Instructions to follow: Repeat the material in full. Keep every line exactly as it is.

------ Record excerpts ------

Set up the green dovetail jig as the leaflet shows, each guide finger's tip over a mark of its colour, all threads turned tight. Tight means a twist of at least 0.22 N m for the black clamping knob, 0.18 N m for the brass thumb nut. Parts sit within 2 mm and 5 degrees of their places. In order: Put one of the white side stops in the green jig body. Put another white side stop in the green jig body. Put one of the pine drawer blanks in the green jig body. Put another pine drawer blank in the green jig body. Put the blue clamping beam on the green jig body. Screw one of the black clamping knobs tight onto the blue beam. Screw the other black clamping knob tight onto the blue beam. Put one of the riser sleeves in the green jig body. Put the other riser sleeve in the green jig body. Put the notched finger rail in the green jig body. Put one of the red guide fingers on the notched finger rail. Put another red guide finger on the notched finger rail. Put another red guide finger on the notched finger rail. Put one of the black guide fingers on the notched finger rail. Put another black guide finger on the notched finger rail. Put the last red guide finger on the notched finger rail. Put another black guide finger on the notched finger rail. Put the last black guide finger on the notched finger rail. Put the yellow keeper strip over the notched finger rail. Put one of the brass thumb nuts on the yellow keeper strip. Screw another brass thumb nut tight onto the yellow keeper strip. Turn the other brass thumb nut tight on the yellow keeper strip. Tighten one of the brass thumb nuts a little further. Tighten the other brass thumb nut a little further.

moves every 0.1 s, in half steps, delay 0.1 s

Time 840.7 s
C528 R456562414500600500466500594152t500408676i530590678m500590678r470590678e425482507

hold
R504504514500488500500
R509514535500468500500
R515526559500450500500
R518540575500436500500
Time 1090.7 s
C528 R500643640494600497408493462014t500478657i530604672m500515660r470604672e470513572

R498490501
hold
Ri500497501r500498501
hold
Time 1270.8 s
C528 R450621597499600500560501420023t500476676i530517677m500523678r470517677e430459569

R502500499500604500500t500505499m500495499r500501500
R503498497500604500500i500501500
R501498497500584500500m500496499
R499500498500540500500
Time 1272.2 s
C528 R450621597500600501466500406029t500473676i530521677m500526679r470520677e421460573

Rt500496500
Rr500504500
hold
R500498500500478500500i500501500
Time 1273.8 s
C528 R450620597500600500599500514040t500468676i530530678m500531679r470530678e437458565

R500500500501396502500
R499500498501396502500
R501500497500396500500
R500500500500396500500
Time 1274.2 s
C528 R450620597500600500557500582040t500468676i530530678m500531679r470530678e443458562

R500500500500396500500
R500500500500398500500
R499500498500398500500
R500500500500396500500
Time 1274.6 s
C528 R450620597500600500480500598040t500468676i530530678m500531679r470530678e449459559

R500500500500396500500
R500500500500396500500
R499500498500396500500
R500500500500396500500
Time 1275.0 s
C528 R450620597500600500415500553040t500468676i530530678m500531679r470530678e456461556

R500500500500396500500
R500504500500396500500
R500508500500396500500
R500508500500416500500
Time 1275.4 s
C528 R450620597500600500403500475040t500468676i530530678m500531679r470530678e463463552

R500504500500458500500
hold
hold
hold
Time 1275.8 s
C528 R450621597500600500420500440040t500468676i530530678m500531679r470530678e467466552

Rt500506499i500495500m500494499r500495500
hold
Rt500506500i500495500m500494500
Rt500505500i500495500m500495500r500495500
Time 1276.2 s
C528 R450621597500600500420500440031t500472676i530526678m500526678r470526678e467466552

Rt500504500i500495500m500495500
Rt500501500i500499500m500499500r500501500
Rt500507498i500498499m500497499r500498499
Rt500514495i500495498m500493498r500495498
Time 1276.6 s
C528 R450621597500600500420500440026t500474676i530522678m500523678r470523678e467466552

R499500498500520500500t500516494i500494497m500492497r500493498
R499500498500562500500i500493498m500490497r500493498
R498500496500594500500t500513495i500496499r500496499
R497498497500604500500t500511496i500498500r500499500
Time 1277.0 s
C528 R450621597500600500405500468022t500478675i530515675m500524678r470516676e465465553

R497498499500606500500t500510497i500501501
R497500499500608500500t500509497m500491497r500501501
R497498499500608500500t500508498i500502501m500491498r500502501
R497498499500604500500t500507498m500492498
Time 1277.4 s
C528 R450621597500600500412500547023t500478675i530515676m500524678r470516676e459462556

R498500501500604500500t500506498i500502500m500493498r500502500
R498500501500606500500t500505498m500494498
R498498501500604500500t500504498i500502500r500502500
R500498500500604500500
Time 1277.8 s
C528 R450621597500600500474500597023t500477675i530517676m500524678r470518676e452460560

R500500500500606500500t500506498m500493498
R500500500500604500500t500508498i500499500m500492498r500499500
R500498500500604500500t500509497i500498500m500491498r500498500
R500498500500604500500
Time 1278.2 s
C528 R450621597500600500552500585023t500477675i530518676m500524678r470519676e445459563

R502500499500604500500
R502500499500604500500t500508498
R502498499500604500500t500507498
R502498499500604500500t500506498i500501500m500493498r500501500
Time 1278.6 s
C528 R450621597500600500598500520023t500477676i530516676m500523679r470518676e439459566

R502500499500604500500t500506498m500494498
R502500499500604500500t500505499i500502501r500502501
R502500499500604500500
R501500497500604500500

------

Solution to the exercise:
Set up the green dovetail jig as the leaflet shows, each guide finger's tip over a mark of its colour, all threads turned tight. Tight means a twist of at least 0.22 N m for the black clamping knob, 0.18 N m for the brass thumb nut. Parts sit within 2 mm and 5 degrees of their places. In order: Put one of the white side stops in the green jig body. Put another white side stop in the green jig body. Put one of the pine drawer blanks in the green jig body. Put another pine drawer blank in the green jig body. Put the blue clamping beam on the green jig body. Screw one of the black clamping knobs tight onto the blue beam. Screw the other black clamping knob tight onto the blue beam. Put one of the riser sleeves in the green jig body. Put the other riser sleeve in the green jig body. Put the notched finger rail in the green jig body. Put one of the red guide fingers on the notched finger rail. Put another red guide finger on the notched finger rail. Put another red guide finger on the notched finger rail. Put one of the black guide fingers on the notched finger rail. Put another black guide finger on the notched finger rail. Put the last red guide finger on the notched finger rail. Put another black guide finger on the notched finger rail. Put the last black guide finger on the notched finger rail. Put the yellow keeper strip over the notched finger rail. Put one of the brass thumb nuts on the yellow keeper strip. Screw another brass thumb nut tight onto the yellow keeper strip. Turn the other brass thumb nut tight on the yellow keeper strip. Tighten one of the brass thumb nuts a little further. Tighten the other brass thumb nut a little further.

moves every 0.1 s, in half steps, delay 0.1 s

Time 840.7 s
C528 R456562414500600500466500594152t500408676i530590678m500590678r470590678e425482507

hold
R504504514500488500500
R509514535500468500500
R515526559500450500500
R518540575500436500500
Time 1090.7 s
C528 R500643640494600497408493462014t500478657i530604672m500515660r470604672e470513572

R498490501
hold
Ri500497501r500498501
hold
Time 1270.8 s
C528 R450621597499600500560501420023t500476676i530517677m500523678r470517677e430459569

R502500499500604500500t500505499m500495499r500501500
R503498497500604500500i500501500
R501498497500584500500m500496499
R499500498500540500500
Time 1272.2 s
C528 R450621597500600501466500406029t500473676i530521677m500526679r470520677e421460573

Rt500496500
Rr500504500
hold
R500498500500478500500i500501500
Time 1273.8 s
C528 R450620597500600500599500514040t500468676i530530678m500531679r470530678e437458565

R500500500501396502500
R499500498501396502500
R501500497500396500500
R500500500500396500500
Time 1274.2 s
C528 R450620597500600500557500582040t500468676i530530678m500531679r470530678e443458562

R500500500500396500500
R500500500500398500500
R499500498500398500500
R500500500500396500500
Time 1274.6 s
C528 R450620597500600500480500598040t500468676i530530678m500531679r470530678e449459559

R500500500500396500500
R500500500500396500500
R499500498500396500500
R500500500500396500500
Time 1275.0 s
C528 R450620597500600500415500553040t500468676i530530678m500531679r470530678e456461556

R500500500500396500500
R500504500500396500500
R500508500500396500500
R500508500500416500500
Time 1275.4 s
C528 R450620597500600500403500475040t500468676i530530678m500531679r470530678e463463552

R500504500500458500500
hold
hold
hold
Time 1275.8 s
C528 R450621597500600500420500440040t500468676i530530678m500531679r470530678e467466552

Rt500506499i500495500m500494499r500495500
hold
Rt500506500i500495500m500494500
Rt500505500i500495500m500495500r500495500
Time 1276.2 s
C528 R450621597500600500420500440031t500472676i530526678m500526678r470526678e467466552

Rt500504500i500495500m500495500
Rt500501500i500499500m500499500r500501500
Rt500507498i500498499m500497499r500498499
Rt500514495i500495498m500493498r500495498
Time 1276.6 s
C528 R450621597500600500420500440026t500474676i530522678m500523678r470523678e467466552

R499500498500520500500t500516494i500494497m500492497r500493498
R499500498500562500500i500493498m500490497r500493498
R498500496500594500500t500513495i500496499r500496499
R497498497500604500500t500511496i500498500r500499500
Time 1277.0 s
C528 R450621597500600500405500468022t500478675i530515675m500524678r470516676e465465553

R497498499500606500500t500510497i500501501
R497500499500608500500t500509497m500491497r500501501
R497498499500608500500t500508498i500502501m500491498r500502501
R497498499500604500500t500507498m500492498
Time 1277.4 s
C528 R450621597500600500412500547023t500478675i530515676m500524678r470516676e459462556

R498500501500604500500t500506498i500502500m500493498r500502500
R498500501500606500500t500505498m500494498
R498498501500604500500t500504498i500502500r500502500
R500498500500604500500
Time 1277.8 s
C528 R450621597500600500474500597023t500477675i530517676m500524678r470518676e452460560

R500500500500606500500t500506498m500493498
R500500500500604500500t500508498i500499500m500492498r500499500
R500498500500604500500t500509497i500498500m500491498r500498500
R500498500500604500500
Time 1278.2 s
C528 R450621597500600500552500585023t500477675i530518676m500524678r470519676e445459563

R502500499500604500500
R502500499500604500500t500508498
R502498499500604500500t500507498
R502498499500604500500t500506498i500501500m500493498r500501500
Time 1278.6 s
C528 R450621597500600500598500520023t500477676i530516676m500523679r470518676e439459566

R502500499500604500500t500506498m500494498
R502500499500604500500t500505499i500502501r500502501
R502500499500604500500
R501500497500604500500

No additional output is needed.